Brasil/Mundo
Sancionado fim da "taxa das blusinhas" em compras pela internet
Mudança alcança o tributo federal, mas comunicado não informa efeito sobre o ICMS
| KAMILA ALCâNTARA / CAMPO GRANDE NEWS
O presidente Luiz Inácio Lula da Silva (PT) sancionou nesta quinta-feira (10) a lei que elimina o Imposto de Importação de 20% cobrado sobre compras internacionais de até US$ 50. A cobrança ficou conhecida como “taxa das blusinhas' por atingir principalmente produtos vendidos por plataformas estrangeiras.
A mudança consta do PLV (Projeto de Lei de Conversão) 13/2026 e altera as regras do regime simplificado de tributação para encomendas internacionais. O sistema continuará sendo aplicado a mercadorias de até US$ 3 mil por remessa.
Com isso, a lei acaba com o tributo federal de 20% na faixa de até US$ 50. Isso não significa, porém, que essas compras ficarão totalmente livres de impostos. O comunicado divulgado pela Secom (Secretaria de Comunicação Social da Presidência da República) não informa mudança na cobrança do ICMS (Imposto sobre Circulação de Mercadorias e Serviços), que é estadual.

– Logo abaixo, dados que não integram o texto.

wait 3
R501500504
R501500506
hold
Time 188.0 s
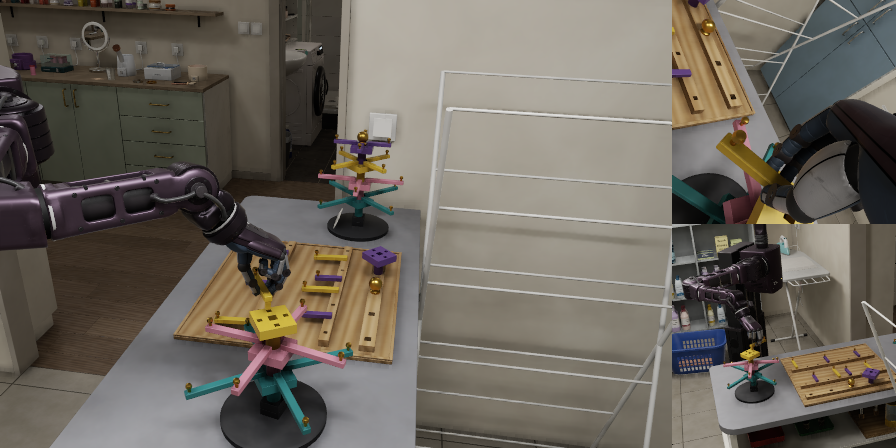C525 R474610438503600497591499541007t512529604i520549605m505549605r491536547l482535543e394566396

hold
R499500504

A lei permite ainda que o Ministério da Fazenda estabeleça alíquotas diferentes conforme a forma de importação e a participação da plataforma no programa de conformidade da Receita Federal. Nas empresas habilitadas, a conversão do valor da mercadoria poderá considerar o câmbio do dia da compra, dando ao consumidor uma estimativa mais precisa do custo final.
O governo também poderá limitar a quantidade e a frequência das encomendas. A medida pretende impedir que uma compra maior seja dividida artificialmente em diversos pacotes e evitar o uso do regime simplificado para revenda.
Outra mudança alcança medicamentos que não estejam disponíveis no Brasil. O tratamento especial será destinado a produtos acabados, sem similar nacional e reconhecidos pela Anvisa (Agência Nacional de Vigilância Sanitária), desde que sejam importados por pessoa física para uso próprio no tratamento de doenças raras ou negligenciadas.
Ministério da Fazenda deverá avaliar, pelo menos a cada seis meses, os efeitos das novas regras sobre preços, empregos, arrecadação, comércio, indústria e volume de importações. O Congresso também terá de apresentar, até 30 de abril de cada ano, um relatório sobre os impactos econômicos e fiscais da medida.
O comunicado não esclarece quando a retirada dos 20% começará a valer. Essa informação dependerá do texto da lei e de sua publicação oficial.